= Electronic submission =

Electronic submission refers to the submission of a document by electronic means: that is, via e-mail or a web form on the Internet, or on an electronic medium such as a compact disc, a hard disk or a USB flash drive. Traditionally, the term "manuscript" referred to anything that was explicitly "written by hand". However, in popular usage and especially in the context of computers and the internet, the term "manuscript" may even refer to documents (text or otherwise) typed out or prepared on typewriters and computers and can be extended to digital photographs and videos, and online surveys too. In other words, any manuscript prepared and submitted online can be considered to be an electronic submission.

==History and early usage==
There is no concrete data indicating when and by whom were electronic submissions used for the first time. However, research based universities in several countries have been encouraging the collection of course assignments and projects in the form of electronic submissions for almost a decade now. Several governments and organizations are also switching to electronic submissions for the collection of research papers, grant applications and government application forms.

==Types of electronic submissions==
Since modern computers can store and process information and data in virtually any format and with the Internet allowing easy transfer of this data, the number of scenarios in which submissions can be collected electronically has increased exponentially in the last few years. Some of these scenarios are described below. In most of these scenarios, submissions were collected on hard paper until the Information Technology revolution occurred.

===Academic Submissions===
Teachers, professors and teaching assistants often collect course assignments and projects electronically. Electronic submissions are usually collected using a web-based system which more often than not also helps in the management of submissions collected and stored on it.
(Explained By Henny L, University of Lethbridge, AB, Canada)

===Research Papers===
In call-for-paper or academic conferences, prospective presenters are usually asked to submit a short abstract or a full paper on their presentation or research work electronically, which is reviewed before being accepted for the conference.

===Proposals for Grants===
Several grant-giving organizations like the NSA, W3C, NIA, NIH etc. require grant seekers to submit a proposal which if accepted result in the desired grants.

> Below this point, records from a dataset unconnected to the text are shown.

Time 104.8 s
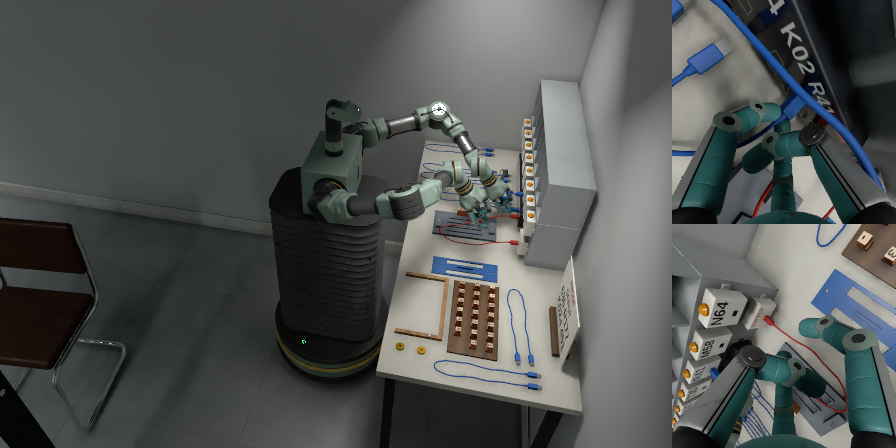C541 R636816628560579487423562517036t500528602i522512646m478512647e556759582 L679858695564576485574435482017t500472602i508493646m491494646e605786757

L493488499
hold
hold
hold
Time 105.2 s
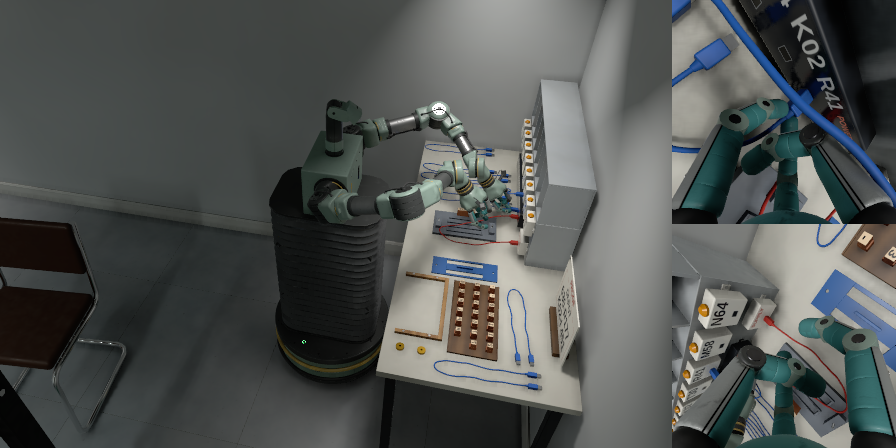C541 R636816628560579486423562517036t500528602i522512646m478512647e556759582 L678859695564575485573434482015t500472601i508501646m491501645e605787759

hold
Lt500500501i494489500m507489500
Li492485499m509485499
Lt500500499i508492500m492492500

A majority of these proposals are now submitted electronically on systems that also help in the managing and tracking the proposals submitted.

===Articles for Publication===
Magazines, newspapers and other publishing houses have begun accepting electronic submissions for articles from various sources - both internal (by journalists and writers hired by them) as well as external (by users and popular readers). The submitted articles are stored on a server hosted by the publication house or by a third-party vendor and are usually evaluated before being given a green signal.

===Contests and Competition Entries===
Almost every kind of contest or competition requires participants to submit an entry in a format described by the organizers of the contest. If the contest is an Internet-based one, then the entries or nominations for the contest are collected electronically using e-mail or other electronic means depending on feasibility and the choice of the organizers.

===Government Applications===
The governments of several countries are turning to electronic submission of applications and forms for various government procedures. Electronic submissions allow easier management of the applications and forms submitted.

===Legal documents===
Many legal documents may be submitted to the courts electronically. In England and Wales, the Civil Procedure Rules include a suitable "document exchange" as an acceptable "method of service". Case law in employment law cases has established that where a claim is submitted electronically, a prudent legal adviser should "check that it has been received and there must be systems in place for doing that".

===Resumés and CVs===
It has become commonplace for job-seekers to submit soft copies (electronic versions) of their resumés and CVs to recruiting agencies and online job portals. This is usually done over the Internet using e-mail or a pre-hosted web-based system.

==Submission management systems==
The art and science of collecting and managing electronic submissions is called Submission Management. Certain software vendors have begun developing submission management systems to assist in the collection, tracking and management of complex submission processes realized electronically. Most of these systems are web based and accessible from any device with a browser and an Internet connection. However, a majority of these systems are application specific and cannot be applied to all submission management scenarios.

==Resistance to electronic submissions==

Despite the easier management and tracking of electronic submissions compared to their paper-based counterparts, widespread adoption and use of electronic submissions and systems for managing them has been hampered by several facts, which include but are not limited to:

- Inconvenience while drawing figures, diagrams and equations on a computer
- Resistance to change and adoption of new technologies
- Lack of or limited access to the Internet.